Between 1562 and 1567, Diogo de Payva de Andrada published many controversial tracts, especially against the Lutheran, Martin Chemnitz. His first tract, De Societatis Jesu Origine, led to his being erroneously presumed a Jesuit. His De Conciliorum Auctoritate was welcomed at Rome as exalting the papal authority. Posthumous were his Defensio Tridentinæ fidei (1578) (remarkable for its learned statement of various opinions regarding the Immaculate Conception), and three sets of his sermons in Portuguese.
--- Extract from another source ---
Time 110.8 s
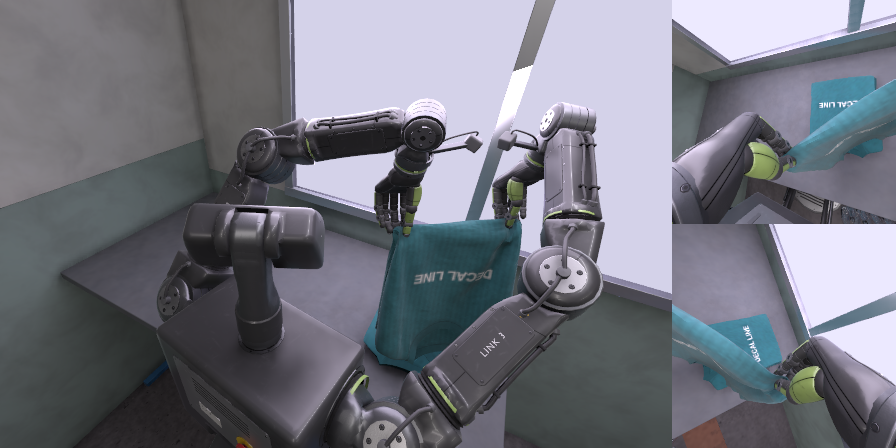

He published also three volumes of sermons in Portuguese. Payva de Andrada had not only a grasp of theological questions which won for him an important position among sixteenth-century theologians, but he was also so clear and convincing in the exposition of his arguments that he proved an admirable apologist, and it was matter of regret that his death prevented the completion of his great work, the Defensio Tridentinæ fidei This had progressed as far as the fifth session, inclusive of the doctrine upon the Immaculate Conception in defense of which it marshalled an imposing array of authorities.

Diego died, aged 47, at Lisbon. His nephew, Diogo, the younger (1586–1660), produced Chauleidos (1628) and other Latin poems, including sacred dramas, and a moral tract, Casamento Perfeito (1630); he also shone as an historical critic.